なお、単にGoogle認証したいだけなら google-api-javascript-client を使うのが一般的かもしれません。
【不採用】Firebase Authentication in ポップアップページ
公式ページで紹介されている方法を試してみました。参考にしたのは以下の二つのページです。
Firebase側の設定
- Firebase プロジェクト作成
- こちらから作成します。とりあえず、Google AnalyticsはOFFにしました。
- アプリを登録
- Firebaseコンソールの
プロジェクトの概要
ページのWEBアイコンからアプリを登録します。Hostingは今回利用しないのでOFFにしました。
- Firebaseコンソールの
- Google ログインを有効化
- Firebaseコンソールの Authentication -> Sign-in method で Google を有効にします
- Chrome拡張を承認済みドメインに追加
-
こちらに書いてある通り、Authentication -> Sign-in method -> 承認済みドメイン に
chrome-extension://CHROME_EXTENSION_ID
の形式でドメインを追加します -
CHROME_EXTENSION_ID
はChrome拡張の管理ページで確認できます
-
こちらに書いてある通り、Authentication -> Sign-in method -> 承認済みドメイン に
FirebaseのSDKをインストール
npm install firebase
manifest.jsonの設定
さらに、 https://apis.google.com/ 上のスクリプトを利用できるようにするため、manifest.json
のcontent_security_policy
に以下のように追加します。
"content_security_policy": "script-src 'self' https://apis.google.com/; object-src 'self'",
Firebaseの初期化および認証処理
最後に、ポップアップページのスクリプトで、Firebaseを初期化して認証処理を記載します。firebaseConfigの内容は、Firebaseコンソール > プロジェクトの概要 -> 対象のアプリ のSetting画面からコピペしてきます。ソースコード上にapiKeyが露出していることに不安を感じますが、こちらを参照すると大丈夫なようです。
import * as firebase from "firebase/app";
import "firebase/auth";
// Firebaseの初期化
const firebaseConfig = {
apiKey: "xxxxx",
authDomain: "xxxxx.firebaseapp.com",
databaseURL: "https://xxxxx.firebaseio.com",
projectId: "xxxxx",
storageBucket: "xxxxx.appspot.com",
messagingSenderId: "xxxxx",
appId: "xxxxx"
};
firebase.initializeApp(firebaseConfig);
// 認証処理
const provider = new firebase.auth.GoogleAuthProvider()
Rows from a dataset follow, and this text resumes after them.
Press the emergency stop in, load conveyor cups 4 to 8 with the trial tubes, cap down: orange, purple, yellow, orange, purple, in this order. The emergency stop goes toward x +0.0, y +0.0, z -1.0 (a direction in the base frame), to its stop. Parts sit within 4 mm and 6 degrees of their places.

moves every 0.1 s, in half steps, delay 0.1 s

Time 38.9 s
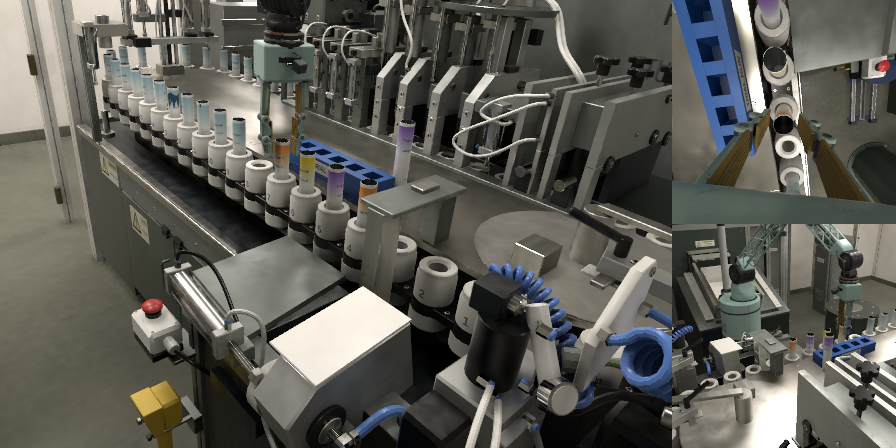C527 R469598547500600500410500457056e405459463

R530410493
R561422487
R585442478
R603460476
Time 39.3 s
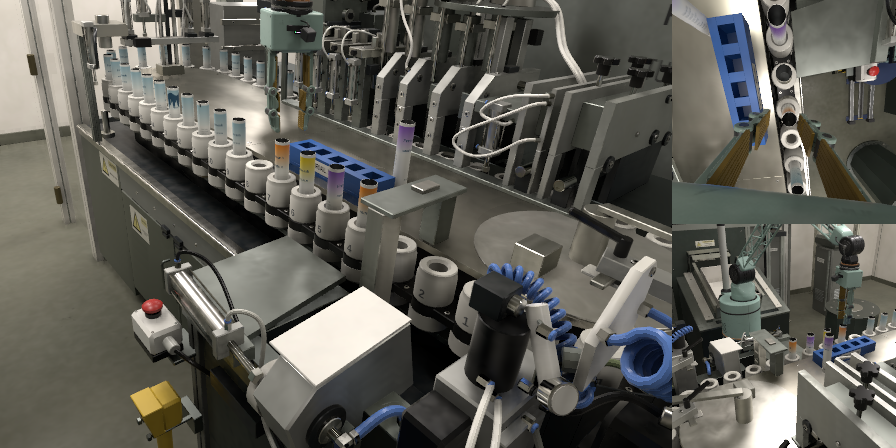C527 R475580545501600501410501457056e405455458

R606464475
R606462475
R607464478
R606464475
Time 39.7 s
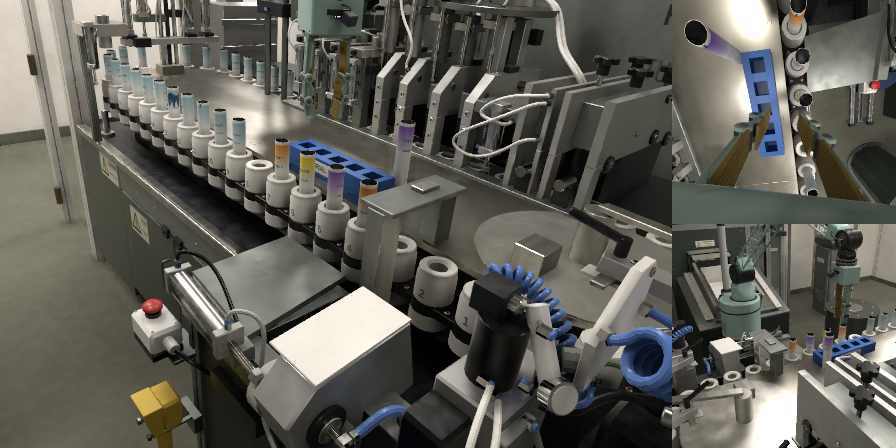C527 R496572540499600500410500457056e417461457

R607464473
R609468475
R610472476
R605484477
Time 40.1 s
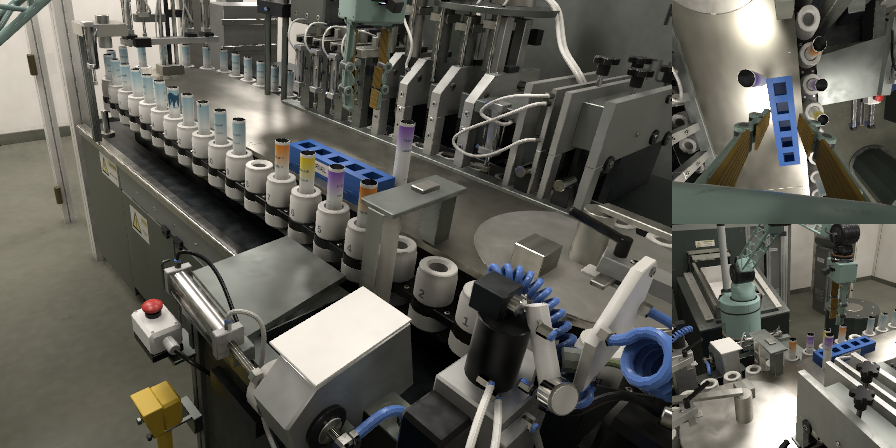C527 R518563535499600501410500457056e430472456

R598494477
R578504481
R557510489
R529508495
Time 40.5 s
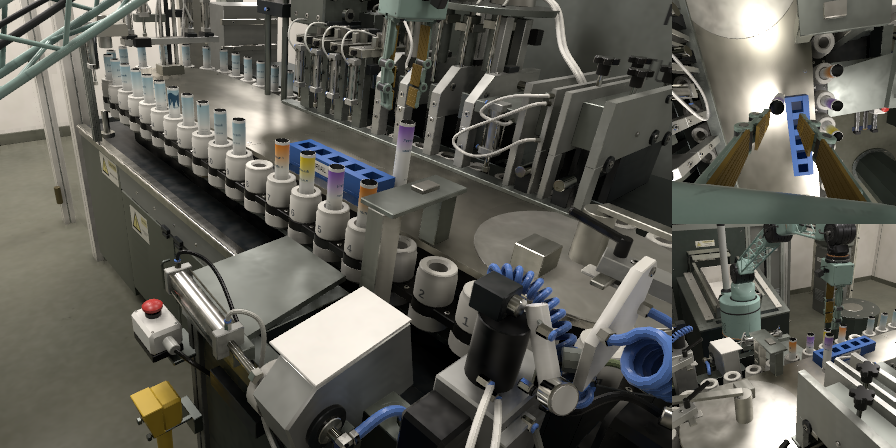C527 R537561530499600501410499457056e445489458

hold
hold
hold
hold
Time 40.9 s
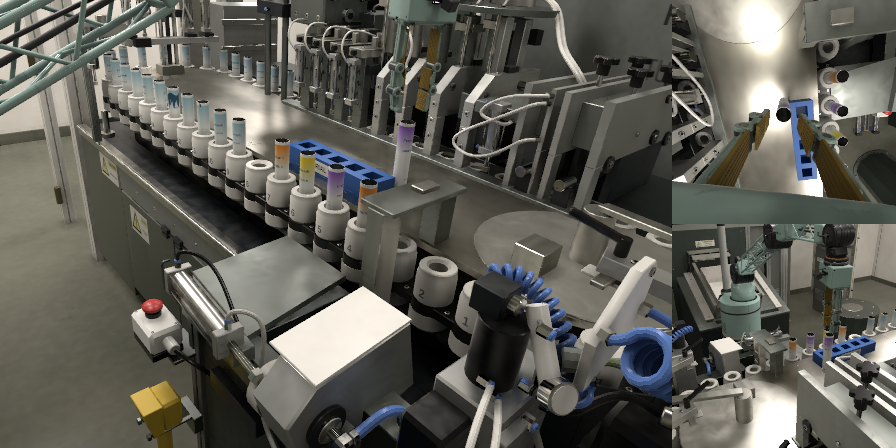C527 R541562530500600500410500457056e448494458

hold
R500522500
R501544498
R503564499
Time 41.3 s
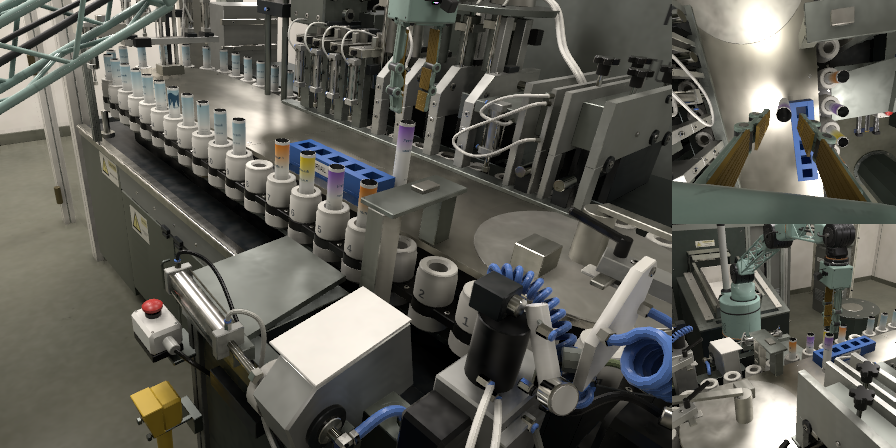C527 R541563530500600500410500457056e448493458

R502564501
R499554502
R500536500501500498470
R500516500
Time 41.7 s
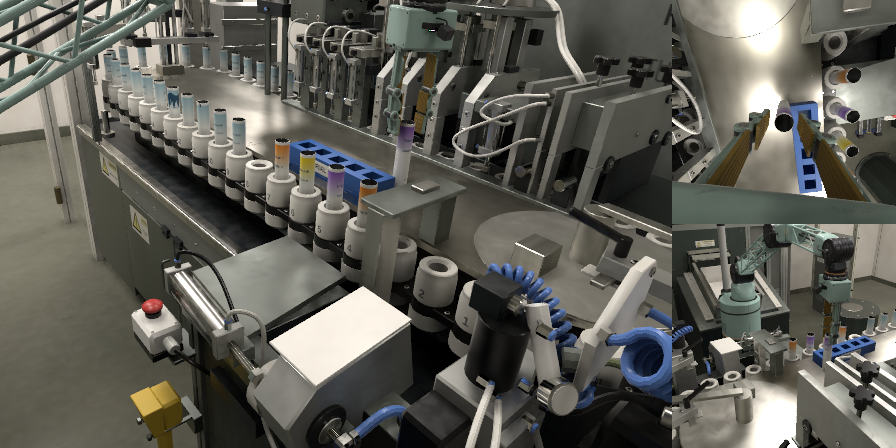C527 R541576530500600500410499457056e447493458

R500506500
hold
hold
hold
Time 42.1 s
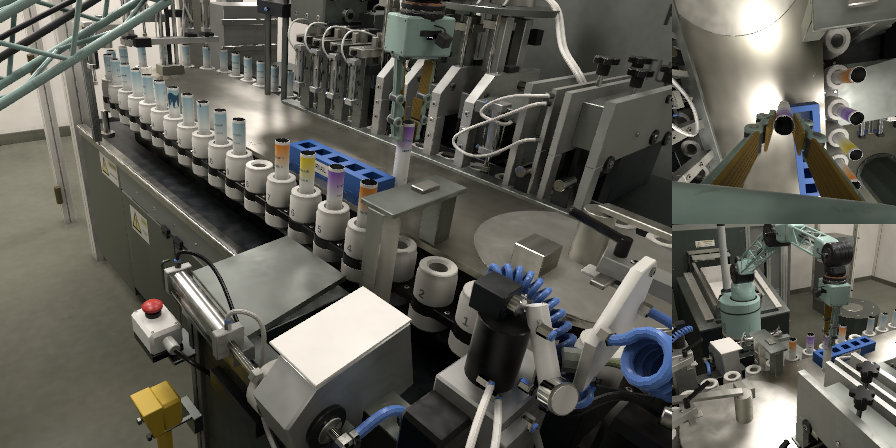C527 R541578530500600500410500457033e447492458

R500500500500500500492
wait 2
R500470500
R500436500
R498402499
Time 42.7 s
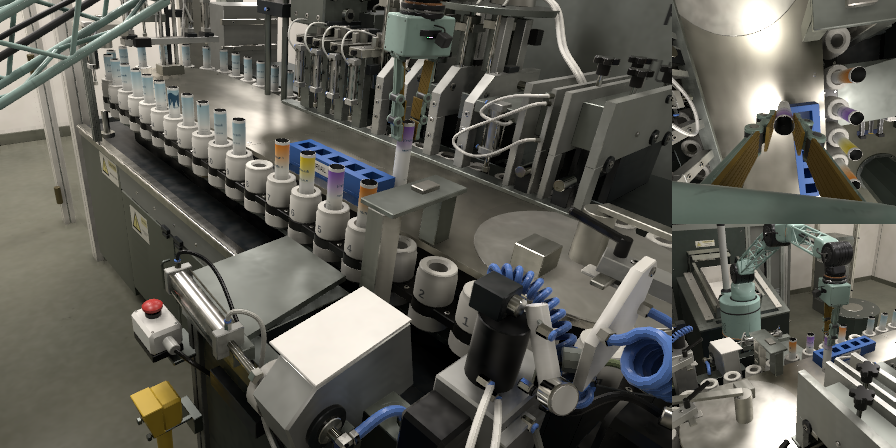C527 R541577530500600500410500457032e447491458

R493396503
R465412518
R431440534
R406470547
provider.addScope('https://www.googleapis.com/auth/userinfo.email');
firebase.auth().useDeviceLanguage()
firebase.auth().signInWithPopup(provider).then(function(result) {
console.log('userInfo: ' + JSON.stringify(result.user))
}).catch(function(error) {
console.log(error)
});
typescriptの場合も手順は特に変わりません。型を書いたり、アロー関数にしたりするだけです。
実行結果
ここまで実装したらChrome拡張のポップアップページを開くと、Google認証画面がさらにポップアップされ、user情報を取得することができるようになります。出力結果は以下のような感じです。
userInfo: {"uid":"xxxxx","displayName":"xxxxx","photoURL":"xxxxx","email":"xxxxx@gmail.com","emailVerified":true,"phoneNumber":xxxxx,...省略...}
一見良さそうなのですが、Google認証画面がWindowの裏側にポップアップされて気づかなかったり、なんどもChrome拡張のアイコンをクリックすると、いくつもGoogle認証画面が開かれたり、裏側に画面が残ってしまったりと、UXが最低です。。
【不採用】Firebase Authentication in オプションページ
世の中のChrome拡張を色々試していると、オプションページでGoogle認証を行なっているアプリを発見しました。そんなにUXも悪くないので、やってみました。
Firebase側の設定、SDKインストール、manifest.jsonの設定
Firebase Authentication in ポップアップページ
と全く同一です。
Firebaseの初期化および認証処理
オプションページのスクリプトにオプションページと全く同じコードを組み込んでみました。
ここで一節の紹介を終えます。